Saturday, January 23, 2016

Ralph Sultan's very odd letter of instruction to Vancouver-Mt. Pleasant voters

Vancouver-Mt. Pleasant, when Ralph Sultan lived there
Odd.
That's the only way I can describe MLA Ralph Sultan's letter on The Tyee website.
The Tyee published a piece on the Vancouver-Mt. Pleasant provincial byelection, profiling the candidates. The Liberal hopeful, Gavin Dew, didn't respond to interview requests. So no quotes from him. (Disorganized campaign? A strategic decision? Just one of those things? Who knows.)
Sultan was disappointed that his former campaign manager - Dew has been active in the BC Liberals and Vancouver´s NPA - wasn't in the article. Sultan wanted to help his campaign. So he wrote a letter, which The Tyee graciously published.
It might seem strange, he acknowledged, that the MLA for West Vancouver-Capilano was telling people in Vancouver-Mt. Pleasant how to vote. Sultan's riding is the wealthiest in B.C. - half the households have incomes over $100,000. Vancouver-Mt. Pleasant has the lowest incomes in the province - less than half the level of Sultan's constituents.
"What on earth would the sitting member for West Vancouver-Capilano (me) presume to say to the citizens of Vancouver-Mt. Pleasant?" Sultan asked in his letter.
A very good question.
Sultan says his roots are in the riding. He grew up there.
But a quick look at his bio confirms he lived in the riding in the 1930s and 1940s.  A lot has changed since then.
Sultan's letter says voters in the riding shouldn't worry about income assistance and disability rates that leave many of their neighbours in poverty. The Liberals are redeveloping St. Paul's Hospital and had a conference on the tech industry and Chinatown is doing well. They have done well on jobs and economic growth. (One of those things people probably judge based on their own experiences.)
I can't imagine how Sultan's intervention from the heights of West Van or the Liberal offices in the legislature will help Dew. Sultan is hardly a household name. His qualifications are impressive and frequently cited - Harvard PhD and professor, former chief economist for the Royal Bank, successful mining career.
But it's harder to point to highlights from his record as an MLA over the last 15 years. He was appointed to cabinet in 2012, and dropped nine months later.
Maybe there have been big contributions behind closed doors. But based on the public record, Sultan is  unlikely to sway many voters in Vancouver-Mt.
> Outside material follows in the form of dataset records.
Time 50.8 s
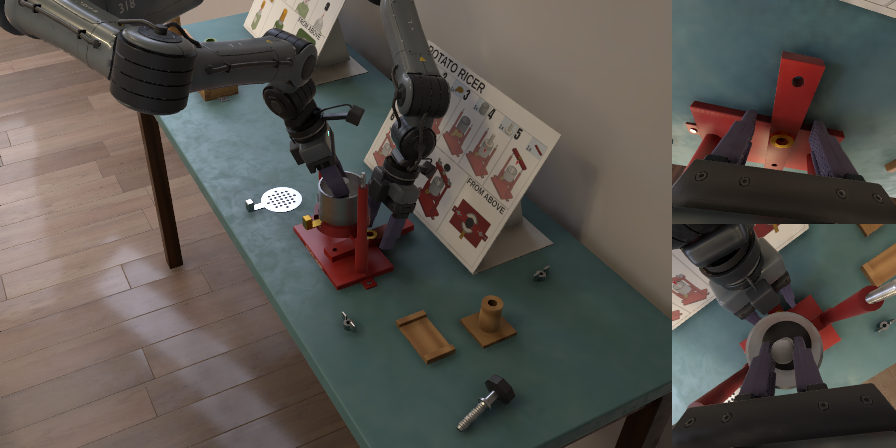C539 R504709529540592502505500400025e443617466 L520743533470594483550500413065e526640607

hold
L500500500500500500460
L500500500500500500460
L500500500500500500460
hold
Pleasant with tales of yore and recounting of generic party platform material.

Postscript
Dew's campaign bio sets out his educational background in a way that suggests he followed in Sultan's footsteps at Harvard.
"He went on to complete an MBA at Oxford and study crisis management at Harvard," the bio says.
Except he only spend six days at Harvard, in a continuing education course, as Andrew MacLeod reports here.
It's hard to say if a six-day course really justifies the claim. I did a 10-day course at a fancy business school in France, but would feel like a fraud if I claimed I went on to "study management there."